A Lot of Gaul
With the addition of seventeen features, the official selection of this year’s Cannes Film Festival is now complete. The competition expands to twenty-one titles, five of them directed or codirected by women. That’s still a long way from gender parity, but it’s also the closest Cannes has ever come.
- For Metrograph’s Journal, Tom Paulus takes a deep dive into the intellectual currents surging through a loosely connected band of French filmmakers in the wake of May 1968. There are rich passages in this not-so-brief history on Marguerite Duras, but Paulus focuses primarily on Jacques Rivette and his engagement with the work of such diverse figures as Howard Hawks, Hungarian filmmaker Miklós Jancsó, and the Living Theatre. One source of inspiration during the making of Out 1 (1971) was Shirley Clarke, whose films—The Connection (1961), The Cool World (1963), Portrait of Jason (1967)—“often seemed like rehearsals rather than finished films, with the handheld camera, the frequent zooms and out-of-focus shots, the voice of the filmmakers heard offscreen, and the changing of the film reels happening on camera (in Jason), constantly signaling ‘roughness’,” writes Paulus. In an episode of the French television series Cinéastes de notre temps dedicated to Clarke, “we recognize a typically shy Rivette among the guests in Clarke’s New York apartment, sitting next to Yoko Ono!”

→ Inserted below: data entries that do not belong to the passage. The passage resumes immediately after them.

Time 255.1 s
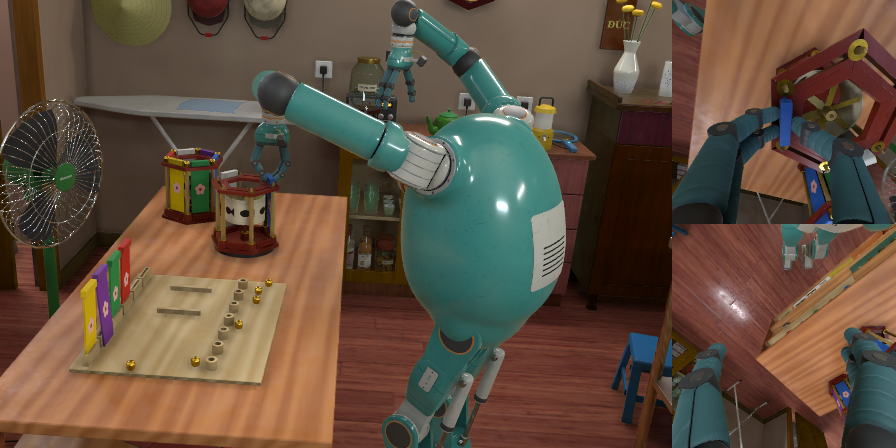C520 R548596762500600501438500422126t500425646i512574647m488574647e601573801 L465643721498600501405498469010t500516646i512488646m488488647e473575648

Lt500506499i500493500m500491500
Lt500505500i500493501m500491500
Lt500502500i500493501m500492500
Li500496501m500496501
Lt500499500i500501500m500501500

- Paulus is a coeditor at photogénie, and the Brussels-based online film journal has just launched a new site with a new issue devoted to exploring a few of the radically different ways filmmakers have employed absences of sound. Among the French Impressionist directors of the 1920s—Jean Epstein, Germaine Dulac, Marcel L’Herbier, Louis Delluc—“none made more melodious silence than Dimitri Kirsanoff,” writes Cláudio Alves. In The Shining (1980), Stanley Kubrick cranks up the “crescendo of menace by coupling it with silent sequences to set a completely deranged tone,” writes Ioanna Micha. The issue also features Anuj Malhotra on Peter Hutton, Ruairí McCann on Artavazd Pelechian, and Ed McCarry on Jacques Becker’s use of moments of “dead time” in which “the many secondary individuals who people the margins of his films percolate up and glow with unusual luminosity.”
- In Jake Hannaford, the aging director hoping to mount a comeback in Orson Welles’s The Other Side of the Wind—shot in the 1970s but not completed and released until 2018—there’s a bit of Welles; more than a little of John Huston, who played him; plus a dash of John Ford and a hint of Raoul Walsh. But Hannaford was mainly modeled on Ernest Hemingway, whom Welles had met in 1937. Massimiliano Studer has been digging into the Welles archives at the National Cinema Museum of Turin to learn more about Crazy Weather, an unrealized screenplay Welles wrote with his partner, Oja Kodar. Once again, we find a character based on Hemingway. Studer offers up a few choice bits from the treatment in Bright Lights Film Journal: “For good old Jim, Spain is granddaddy’s land. The clock stopped here somewhere in the middle of a Victorian novel.”
- Tomorrow evening, the UW Cinematheque in Madison will wrap its tribute to the late Jean-Paul Belmondo with a free screening of Alain Resnais’s Stavisky (1974). Belmondo plays Serge Alexandre Stavisky, a financier John Bennett describes as a “Ukraine-born embezzler who charmed his way into the bosom of France’s political and cultural elite” in the 1930s. Stavisky features a score by the late Steven Sondheim that “replicates the breeziness of Charles Trenet’s easy, bouncy popular music of the ’30s and ’40s while often furnishing agitato undertones that betray the untenability of Stavisky’s elaborate lifestyle. At other times, Sondheim’s score swells and crescendos at dramatic moments with an auditory lushness that pairs perfectly with extravagantly adorned mise-en-scène.” Let’s mention here that See It Big: Sondheim, a series at the Museum of the Moving Image in New York, is running through May 1.
- Many were hoping that, despite his repeated denials, David Lynch would have a new movie at Cannes. Paste’s Brianna Zigler explains why she’s convinced that he’s up to something. In the meantime, Screen Slate editor Jon Dieringer and film archivist John Klacsmann talk with sound and music supervisor Dean Hurley, who worked with Lynch on Inland Empire (2006), and last week, Filmmaker’s Erik Luers spoke with editor Duwayne Dunham, who directed several episodes of Twin Peaks (1990–1991) and edited Blue Velvet (1986), Wild at Heart (1990), and Twin Peaks: The Return (2017). At one point, Dunham recalls, “we had two separate cutting rooms set up, one for Twin Peaks and one for Wild at Heart. The rooms were right next to each other and we were editing both projects simultaneously!”